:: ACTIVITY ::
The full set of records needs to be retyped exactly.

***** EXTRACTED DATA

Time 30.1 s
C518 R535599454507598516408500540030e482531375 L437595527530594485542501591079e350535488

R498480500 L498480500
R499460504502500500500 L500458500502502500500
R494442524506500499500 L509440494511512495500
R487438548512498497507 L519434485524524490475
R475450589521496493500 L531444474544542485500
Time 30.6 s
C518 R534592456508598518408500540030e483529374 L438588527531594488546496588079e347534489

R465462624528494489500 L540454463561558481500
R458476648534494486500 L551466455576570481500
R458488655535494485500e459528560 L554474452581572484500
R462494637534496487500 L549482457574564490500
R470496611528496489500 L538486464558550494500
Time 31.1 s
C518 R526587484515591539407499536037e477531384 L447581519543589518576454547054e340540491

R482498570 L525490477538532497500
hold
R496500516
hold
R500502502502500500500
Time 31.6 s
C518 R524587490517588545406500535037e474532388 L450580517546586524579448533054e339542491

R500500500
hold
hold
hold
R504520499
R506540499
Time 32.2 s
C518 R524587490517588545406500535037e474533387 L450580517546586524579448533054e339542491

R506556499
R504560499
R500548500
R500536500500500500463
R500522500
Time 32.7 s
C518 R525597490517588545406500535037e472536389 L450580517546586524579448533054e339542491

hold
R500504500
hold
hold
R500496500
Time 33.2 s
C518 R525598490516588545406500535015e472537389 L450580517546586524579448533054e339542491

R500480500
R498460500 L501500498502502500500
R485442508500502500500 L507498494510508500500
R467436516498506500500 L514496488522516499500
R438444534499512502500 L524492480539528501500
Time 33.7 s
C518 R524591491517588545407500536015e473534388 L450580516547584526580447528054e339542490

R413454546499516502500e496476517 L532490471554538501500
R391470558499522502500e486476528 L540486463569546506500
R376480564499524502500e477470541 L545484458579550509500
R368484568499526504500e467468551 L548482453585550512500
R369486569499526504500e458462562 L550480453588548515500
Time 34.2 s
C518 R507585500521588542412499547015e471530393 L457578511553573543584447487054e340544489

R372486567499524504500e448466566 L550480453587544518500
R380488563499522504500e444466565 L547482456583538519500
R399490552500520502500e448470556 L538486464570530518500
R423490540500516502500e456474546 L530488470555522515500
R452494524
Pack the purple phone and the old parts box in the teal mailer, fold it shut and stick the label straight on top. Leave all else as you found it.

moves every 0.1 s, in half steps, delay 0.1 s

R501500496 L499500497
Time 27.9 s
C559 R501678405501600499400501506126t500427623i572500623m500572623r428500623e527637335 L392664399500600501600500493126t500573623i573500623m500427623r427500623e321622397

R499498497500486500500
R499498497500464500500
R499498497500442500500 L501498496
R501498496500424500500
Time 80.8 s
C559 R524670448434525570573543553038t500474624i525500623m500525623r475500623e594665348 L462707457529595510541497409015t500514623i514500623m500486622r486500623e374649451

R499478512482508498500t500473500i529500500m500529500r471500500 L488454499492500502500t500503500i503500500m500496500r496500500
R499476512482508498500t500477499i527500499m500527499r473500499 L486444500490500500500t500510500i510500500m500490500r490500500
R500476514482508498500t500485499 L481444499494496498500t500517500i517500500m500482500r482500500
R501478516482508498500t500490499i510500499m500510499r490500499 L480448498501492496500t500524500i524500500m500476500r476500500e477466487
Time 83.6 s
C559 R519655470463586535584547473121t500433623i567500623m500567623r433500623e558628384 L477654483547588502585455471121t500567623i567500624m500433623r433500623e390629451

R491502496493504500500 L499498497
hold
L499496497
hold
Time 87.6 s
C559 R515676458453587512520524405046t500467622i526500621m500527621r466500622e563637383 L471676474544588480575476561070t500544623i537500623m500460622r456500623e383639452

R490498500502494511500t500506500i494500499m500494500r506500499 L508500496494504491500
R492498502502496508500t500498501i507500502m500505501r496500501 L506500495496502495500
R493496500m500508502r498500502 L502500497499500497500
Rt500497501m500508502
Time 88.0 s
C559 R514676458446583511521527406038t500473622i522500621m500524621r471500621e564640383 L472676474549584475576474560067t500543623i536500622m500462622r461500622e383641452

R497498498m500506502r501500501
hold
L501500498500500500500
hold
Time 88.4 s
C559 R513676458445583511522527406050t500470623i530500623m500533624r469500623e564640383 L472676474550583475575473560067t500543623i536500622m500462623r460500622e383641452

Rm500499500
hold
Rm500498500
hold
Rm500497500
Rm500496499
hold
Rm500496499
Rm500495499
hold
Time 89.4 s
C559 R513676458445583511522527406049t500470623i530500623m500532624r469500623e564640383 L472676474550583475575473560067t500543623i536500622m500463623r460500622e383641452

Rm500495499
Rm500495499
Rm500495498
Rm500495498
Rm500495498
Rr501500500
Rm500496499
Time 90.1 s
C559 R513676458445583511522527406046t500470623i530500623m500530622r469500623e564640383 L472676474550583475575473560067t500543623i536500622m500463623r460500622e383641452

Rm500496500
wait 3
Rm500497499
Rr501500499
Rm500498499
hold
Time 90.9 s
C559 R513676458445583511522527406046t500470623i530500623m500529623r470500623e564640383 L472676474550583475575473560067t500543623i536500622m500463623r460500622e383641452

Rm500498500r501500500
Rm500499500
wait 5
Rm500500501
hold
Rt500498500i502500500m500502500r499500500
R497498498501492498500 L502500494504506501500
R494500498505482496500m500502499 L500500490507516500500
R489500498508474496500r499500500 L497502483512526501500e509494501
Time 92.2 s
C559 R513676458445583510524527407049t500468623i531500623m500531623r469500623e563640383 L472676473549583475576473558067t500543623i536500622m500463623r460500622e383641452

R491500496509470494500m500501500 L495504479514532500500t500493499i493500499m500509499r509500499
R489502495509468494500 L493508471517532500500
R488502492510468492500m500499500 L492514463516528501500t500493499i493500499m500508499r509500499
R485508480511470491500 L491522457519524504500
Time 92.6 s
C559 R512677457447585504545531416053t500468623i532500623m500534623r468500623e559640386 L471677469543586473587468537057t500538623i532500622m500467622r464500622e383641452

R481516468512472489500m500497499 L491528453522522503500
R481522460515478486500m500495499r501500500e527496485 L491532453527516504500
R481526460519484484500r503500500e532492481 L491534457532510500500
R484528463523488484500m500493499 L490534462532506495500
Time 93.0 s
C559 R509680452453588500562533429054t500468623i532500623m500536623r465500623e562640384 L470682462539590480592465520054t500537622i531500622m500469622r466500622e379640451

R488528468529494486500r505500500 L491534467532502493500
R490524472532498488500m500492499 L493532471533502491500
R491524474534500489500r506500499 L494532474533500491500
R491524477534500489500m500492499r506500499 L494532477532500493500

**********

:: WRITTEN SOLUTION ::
Time 30.1 s
C518 R535599454507598516408500540030e482531375 L437595527530594485542501591079e350535488

R498480500 L498480500
R499460504502500500500 L500458500502502500500
R494442524506500499500 L509440494511512495500
R487438548512498497507 L519434485524524490475
R475450589521496493500 L531444474544542485500
Time 30.6 s
C518 R534592456508598518408500540030e483529374 L438588527531594488546496588079e347534489

R465462624528494489500 L540454463561558481500
R458476648534494486500 L551466455576570481500
R458488655535494485500e459528560 L554474452581572484500
R462494637534496487500 L549482457574564490500
R470496611528496489500 L538486464558550494500
Time 31.1 s
C518 R526587484515591539407499536037e477531384 L447581519543589518576454547054e340540491

R482498570 L525490477538532497500
hold
R496500516
hold
R500502502502500500500
Time 31.6 s
C518 R524587490517588545406500535037e474532388 L450580517546586524579448533054e339542491

R500500500
hold
hold
hold
R504520499
R506540499
Time 32.2 s
C518 R524587490517588545406500535037e474533387 L450580517546586524579448533054e339542491

R506556499
R504560499
R500548500
R500536500500500500463
R500522500
Time 32.7 s
C518 R525597490517588545406500535037e472536389 L450580517546586524579448533054e339542491

hold
R500504500
hold
hold
R500496500
Time 33.2 s
C518 R525598490516588545406500535015e472537389 L450580517546586524579448533054e339542491

R500480500
R498460500 L501500498502502500500
R485442508500502500500 L507498494510508500500
R467436516498506500500 L514496488522516499500
R438444534499512502500 L524492480539528501500
Time 33.7 s
C518 R524591491517588545407500536015e473534388 L450580516547584526580447528054e339542490

R413454546499516502500e496476517 L532490471554538501500
R391470558499522502500e486476528 L540486463569546506500
R376480564499524502500e477470541 L545484458579550509500
R368484568499526504500e467468551 L548482453585550512500
R369486569499526504500e458462562 L550480453588548515500
Time 34.2 s
C518 R507585500521588542412499547015e471530393 L457578511553573543584447487054e340544489

R372486567499524504500e448466566 L550480453587544518500
R380488563499522504500e444466565 L547482456583538519500
R399490552500520502500e448470556 L538486464570530518500
R423490540500516502500e456474546 L530488470555522515500
R452494524
Pack the purple phone and the old parts box in the teal mailer, fold it shut and stick the label straight on top. Leave all else as you found it.

moves every 0.1 s, in half steps, delay 0.1 s

R501500496 L499500497
Time 27.9 s
C559 R501678405501600499400501506126t500427623i572500623m500572623r428500623e527637335 L392664399500600501600500493126t500573623i573500623m500427623r427500623e321622397

R499498497500486500500
R499498497500464500500
R499498497500442500500 L501498496
R501498496500424500500
Time 80.8 s
C559 R524670448434525570573543553038t500474624i525500623m500525623r475500623e594665348 L462707457529595510541497409015t500514623i514500623m500486622r486500623e374649451

R499478512482508498500t500473500i529500500m500529500r471500500 L488454499492500502500t500503500i503500500m500496500r496500500
R499476512482508498500t500477499i527500499m500527499r473500499 L486444500490500500500t500510500i510500500m500490500r490500500
R500476514482508498500t500485499 L481444499494496498500t500517500i517500500m500482500r482500500
R501478516482508498500t500490499i510500499m500510499r490500499 L480448498501492496500t500524500i524500500m500476500r476500500e477466487
Time 83.6 s
C559 R519655470463586535584547473121t500433623i567500623m500567623r433500623e558628384 L477654483547588502585455471121t500567623i567500624m500433623r433500623e390629451

R491502496493504500500 L499498497
hold
L499496497
hold
Time 87.6 s
C559 R515676458453587512520524405046t500467622i526500621m500527621r466500622e563637383 L471676474544588480575476561070t500544623i537500623m500460622r456500623e383639452

R490498500502494511500t500506500i494500499m500494500r506500499 L508500496494504491500
R492498502502496508500t500498501i507500502m500505501r496500501 L506500495496502495500
R493496500m500508502r498500502 L502500497499500497500
Rt500497501m500508502
Time 88.0 s
C559 R514676458446583511521527406038t500473622i522500621m500524621r471500621e564640383 L472676474549584475576474560067t500543623i536500622m500462622r461500622e383641452

R497498498m500506502r501500501
hold
L501500498500500500500
hold
Time 88.4 s
C559 R513676458445583511522527406050t500470623i530500623m500533624r469500623e564640383 L472676474550583475575473560067t500543623i536500622m500462623r460500622e383641452

Rm500499500
hold
Rm500498500
hold
Rm500497500
Rm500496499
hold
Rm500496499
Rm500495499
hold
Time 89.4 s
C559 R513676458445583511522527406049t500470623i530500623m500532624r469500623e564640383 L472676474550583475575473560067t500543623i536500622m500463623r460500622e383641452

Rm500495499
Rm500495499
Rm500495498
Rm500495498
Rm500495498
Rr501500500
Rm500496499
Time 90.1 s
C559 R513676458445583511522527406046t500470623i530500623m500530622r469500623e564640383 L472676474550583475575473560067t500543623i536500622m500463623r460500622e383641452

Rm500496500
wait 3
Rm500497499
Rr501500499
Rm500498499
hold
Time 90.9 s
C559 R513676458445583511522527406046t500470623i530500623m500529623r470500623e564640383 L472676474550583475575473560067t500543623i536500622m500463623r460500622e383641452

Rm500498500r501500500
Rm500499500
wait 5
Rm500500501
hold
Rt500498500i502500500m500502500r499500500
R497498498501492498500 L502500494504506501500
R494500498505482496500m500502499 L500500490507516500500
R489500498508474496500r499500500 L497502483512526501500e509494501
Time 92.2 s
C559 R513676458445583510524527407049t500468623i531500623m500531623r469500623e563640383 L472676473549583475576473558067t500543623i536500622m500463623r460500622e383641452

R491500496509470494500m500501500 L495504479514532500500t500493499i493500499m500509499r509500499
R489502495509468494500 L493508471517532500500
R488502492510468492500m500499500 L492514463516528501500t500493499i493500499m500508499r509500499
R485508480511470491500 L491522457519524504500
Time 92.6 s
C559 R512677457447585504545531416053t500468623i532500623m500534623r468500623e559640386 L471677469543586473587468537057t500538623i532500622m500467622r464500622e383641452

R481516468512472489500m500497499 L491528453522522503500
R481522460515478486500m500495499r501500500e527496485 L491532453527516504500
R481526460519484484500r503500500e532492481 L491534457532510500500
R484528463523488484500m500493499 L490534462532506495500
Time 93.0 s
C559 R509680452453588500562533429054t500468623i532500623m500536623r465500623e562640384 L470682462539590480592465520054t500537622i531500622m500469622r466500622e379640451

R488528468529494486500r505500500 L491534467532502493500
R490524472532498488500m500492499 L493532471533502491500
R491524474534500489500r506500499 L494532474533500491500
R491524477534500489500m500492499r506500499 L494532477532500493500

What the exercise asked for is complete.